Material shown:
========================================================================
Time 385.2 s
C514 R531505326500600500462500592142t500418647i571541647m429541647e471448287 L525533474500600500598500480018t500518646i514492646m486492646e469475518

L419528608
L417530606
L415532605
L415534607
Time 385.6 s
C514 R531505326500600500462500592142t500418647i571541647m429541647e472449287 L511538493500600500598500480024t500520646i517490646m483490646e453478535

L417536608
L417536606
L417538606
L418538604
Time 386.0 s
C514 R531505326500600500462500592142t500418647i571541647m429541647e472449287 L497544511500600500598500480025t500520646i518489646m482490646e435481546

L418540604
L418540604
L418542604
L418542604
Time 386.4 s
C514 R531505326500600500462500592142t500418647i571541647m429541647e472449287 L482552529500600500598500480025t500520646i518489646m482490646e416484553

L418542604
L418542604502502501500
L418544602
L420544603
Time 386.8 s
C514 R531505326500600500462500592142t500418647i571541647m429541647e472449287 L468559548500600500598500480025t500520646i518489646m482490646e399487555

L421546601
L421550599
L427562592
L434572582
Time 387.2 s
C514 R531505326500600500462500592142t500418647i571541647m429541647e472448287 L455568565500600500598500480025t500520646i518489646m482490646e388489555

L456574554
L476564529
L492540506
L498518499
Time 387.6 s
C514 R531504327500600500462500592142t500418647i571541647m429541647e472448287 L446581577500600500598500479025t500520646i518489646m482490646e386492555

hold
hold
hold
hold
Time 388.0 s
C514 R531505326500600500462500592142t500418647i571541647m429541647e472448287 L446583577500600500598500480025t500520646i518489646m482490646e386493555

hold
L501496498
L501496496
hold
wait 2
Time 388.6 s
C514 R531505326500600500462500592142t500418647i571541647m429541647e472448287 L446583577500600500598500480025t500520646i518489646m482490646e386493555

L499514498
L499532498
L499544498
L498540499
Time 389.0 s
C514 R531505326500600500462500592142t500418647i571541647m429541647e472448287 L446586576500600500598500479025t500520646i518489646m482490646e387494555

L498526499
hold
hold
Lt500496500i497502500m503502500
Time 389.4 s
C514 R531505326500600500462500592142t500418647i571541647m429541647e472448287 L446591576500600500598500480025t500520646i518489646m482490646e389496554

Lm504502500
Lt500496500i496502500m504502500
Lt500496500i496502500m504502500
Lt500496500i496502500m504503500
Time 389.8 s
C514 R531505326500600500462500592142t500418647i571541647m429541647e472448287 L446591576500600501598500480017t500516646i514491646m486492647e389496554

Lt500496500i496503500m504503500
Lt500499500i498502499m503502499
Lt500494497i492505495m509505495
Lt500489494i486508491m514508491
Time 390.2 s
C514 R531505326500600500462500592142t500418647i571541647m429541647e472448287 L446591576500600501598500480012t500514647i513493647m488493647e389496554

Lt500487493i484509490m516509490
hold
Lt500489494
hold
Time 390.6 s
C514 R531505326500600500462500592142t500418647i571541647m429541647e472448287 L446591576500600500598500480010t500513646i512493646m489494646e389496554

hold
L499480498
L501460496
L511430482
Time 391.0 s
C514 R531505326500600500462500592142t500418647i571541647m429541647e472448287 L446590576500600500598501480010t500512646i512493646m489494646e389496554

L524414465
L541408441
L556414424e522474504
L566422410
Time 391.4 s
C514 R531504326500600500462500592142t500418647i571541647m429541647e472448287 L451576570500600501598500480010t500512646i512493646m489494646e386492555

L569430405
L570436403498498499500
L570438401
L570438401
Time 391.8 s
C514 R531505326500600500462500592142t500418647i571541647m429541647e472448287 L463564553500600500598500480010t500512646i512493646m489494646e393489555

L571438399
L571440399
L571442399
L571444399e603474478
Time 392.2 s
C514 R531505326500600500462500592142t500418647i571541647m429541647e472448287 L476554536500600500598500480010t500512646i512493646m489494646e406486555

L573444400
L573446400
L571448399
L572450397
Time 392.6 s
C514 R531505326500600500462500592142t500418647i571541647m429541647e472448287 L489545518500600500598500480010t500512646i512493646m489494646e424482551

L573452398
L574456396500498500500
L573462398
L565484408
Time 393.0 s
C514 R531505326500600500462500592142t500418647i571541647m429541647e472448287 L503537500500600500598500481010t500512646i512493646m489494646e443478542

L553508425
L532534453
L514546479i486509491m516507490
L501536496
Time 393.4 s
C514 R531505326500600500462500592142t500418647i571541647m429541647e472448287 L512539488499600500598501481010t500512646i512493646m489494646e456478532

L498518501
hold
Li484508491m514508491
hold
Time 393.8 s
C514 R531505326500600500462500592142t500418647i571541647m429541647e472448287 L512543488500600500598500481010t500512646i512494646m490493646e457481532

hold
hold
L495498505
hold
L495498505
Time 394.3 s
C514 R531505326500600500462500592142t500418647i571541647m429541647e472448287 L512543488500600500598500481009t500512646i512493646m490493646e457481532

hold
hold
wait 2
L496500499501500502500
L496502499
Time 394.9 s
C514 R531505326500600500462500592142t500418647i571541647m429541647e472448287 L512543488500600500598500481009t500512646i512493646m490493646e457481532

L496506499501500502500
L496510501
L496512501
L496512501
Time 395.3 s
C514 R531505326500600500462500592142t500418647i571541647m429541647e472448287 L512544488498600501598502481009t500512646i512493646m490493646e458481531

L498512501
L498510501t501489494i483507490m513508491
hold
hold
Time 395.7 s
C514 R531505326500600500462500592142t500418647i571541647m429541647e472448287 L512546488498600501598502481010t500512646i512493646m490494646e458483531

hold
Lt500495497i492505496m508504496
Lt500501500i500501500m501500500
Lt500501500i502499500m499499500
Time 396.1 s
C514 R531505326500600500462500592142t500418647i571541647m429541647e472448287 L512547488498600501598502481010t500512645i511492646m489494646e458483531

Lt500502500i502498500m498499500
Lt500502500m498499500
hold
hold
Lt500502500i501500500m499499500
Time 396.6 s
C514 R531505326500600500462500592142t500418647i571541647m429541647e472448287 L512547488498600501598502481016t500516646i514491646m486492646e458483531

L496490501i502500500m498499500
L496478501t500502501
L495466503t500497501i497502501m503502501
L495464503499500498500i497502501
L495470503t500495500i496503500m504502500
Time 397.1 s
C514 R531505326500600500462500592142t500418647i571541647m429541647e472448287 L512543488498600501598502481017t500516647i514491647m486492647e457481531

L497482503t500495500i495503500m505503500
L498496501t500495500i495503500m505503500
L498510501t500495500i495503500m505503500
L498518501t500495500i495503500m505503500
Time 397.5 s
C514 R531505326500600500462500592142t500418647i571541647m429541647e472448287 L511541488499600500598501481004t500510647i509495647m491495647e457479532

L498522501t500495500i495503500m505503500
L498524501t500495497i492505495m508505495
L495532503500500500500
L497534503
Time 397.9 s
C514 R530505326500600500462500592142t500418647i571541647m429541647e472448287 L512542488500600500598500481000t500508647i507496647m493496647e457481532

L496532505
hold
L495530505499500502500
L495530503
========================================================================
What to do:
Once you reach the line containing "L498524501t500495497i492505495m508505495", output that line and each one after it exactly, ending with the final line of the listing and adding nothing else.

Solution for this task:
L498524501t500495497i492505495m508505495
L495532503500500500500
L497534503
Time 397.9 s
C514 R530505326500600500462500592142t500418647i571541647m429541647e472448287 L512542488500600500598500481000t500508647i507496647m493496647e457481532

L496532505
hold
L495530505499500502500
L495530503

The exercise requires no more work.